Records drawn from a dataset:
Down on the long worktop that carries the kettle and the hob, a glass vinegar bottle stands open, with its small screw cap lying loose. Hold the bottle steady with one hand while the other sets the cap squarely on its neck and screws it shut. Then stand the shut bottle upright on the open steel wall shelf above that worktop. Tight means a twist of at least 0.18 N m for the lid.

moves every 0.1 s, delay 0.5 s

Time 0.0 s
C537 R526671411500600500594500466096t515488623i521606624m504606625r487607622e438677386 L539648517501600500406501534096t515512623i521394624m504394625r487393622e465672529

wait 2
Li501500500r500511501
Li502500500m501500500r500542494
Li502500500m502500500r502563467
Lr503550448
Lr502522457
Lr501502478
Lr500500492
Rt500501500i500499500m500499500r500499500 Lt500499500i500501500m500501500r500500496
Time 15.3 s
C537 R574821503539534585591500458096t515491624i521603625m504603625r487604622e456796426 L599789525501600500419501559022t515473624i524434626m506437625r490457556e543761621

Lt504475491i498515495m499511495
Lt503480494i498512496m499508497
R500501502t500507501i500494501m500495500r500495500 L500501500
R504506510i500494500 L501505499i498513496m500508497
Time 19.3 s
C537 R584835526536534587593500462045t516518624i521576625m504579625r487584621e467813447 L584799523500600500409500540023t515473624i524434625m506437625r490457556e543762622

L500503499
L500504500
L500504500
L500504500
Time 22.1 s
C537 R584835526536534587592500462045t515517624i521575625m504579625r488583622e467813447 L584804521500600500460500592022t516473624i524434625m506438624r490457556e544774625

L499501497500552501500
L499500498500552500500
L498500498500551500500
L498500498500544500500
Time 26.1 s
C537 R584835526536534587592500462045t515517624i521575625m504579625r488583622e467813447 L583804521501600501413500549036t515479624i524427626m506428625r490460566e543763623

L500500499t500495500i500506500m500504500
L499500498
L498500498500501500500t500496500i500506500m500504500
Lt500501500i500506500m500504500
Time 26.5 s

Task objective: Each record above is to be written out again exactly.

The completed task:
Down on the long worktop that carries the kettle and the hob, a glass vinegar bottle stands open, with its small screw cap lying loose. Hold the bottle steady with one hand while the other sets the cap squarely on its neck and screws it shut. Then stand the shut bottle upright on the open steel wall shelf above that worktop. Tight means a twist of at least 0.18 N m for the lid.

moves every 0.1 s, delay 0.5 s

Time 0.0 s
C537 R526671411500600500594500466096t515488623i521606624m504606625r487607622e438677386 L539648517501600500406501534096t515512623i521394624m504394625r487393622e465672529

wait 2
Li501500500r500511501
Li502500500m501500500r500542494
Li502500500m502500500r502563467
Lr503550448
Lr502522457
Lr501502478
Lr500500492
Rt500501500i500499500m500499500r500499500 Lt500499500i500501500m500501500r500500496
Time 15.3 s
C537 R574821503539534585591500458096t515491624i521603625m504603625r487604622e456796426 L599789525501600500419501559022t515473624i524434626m506437625r490457556e543761621

Lt504475491i498515495m499511495
Lt503480494i498512496m499508497
R500501502t500507501i500494501m500495500r500495500 L500501500
R504506510i500494500 L501505499i498513496m500508497
Time 19.3 s
C537 R584835526536534587593500462045t516518624i521576625m504579625r487584621e467813447 L584799523500600500409500540023t515473624i524434625m506437625r490457556e543762622

L500503499
L500504500
L500504500
L500504500
Time 22.1 s
C537 R584835526536534587592500462045t515517624i521575625m504579625r488583622e467813447 L584804521500600500460500592022t516473624i524434625m506438624r490457556e544774625

L499501497500552501500
L499500498500552500500
L498500498500551500500
L498500498500544500500
Time 26.1 s
C537 R584835526536534587592500462045t515517624i521575625m504579625r488583622e467813447 L583804521501600501413500549036t515479624i524427626m506428625r490460566e543763623

L500500499t500495500i500506500m500504500
L499500498
L498500498500501500500t500496500i500506500m500504500
Lt500501500i500506500m500504500
Time 26.5 s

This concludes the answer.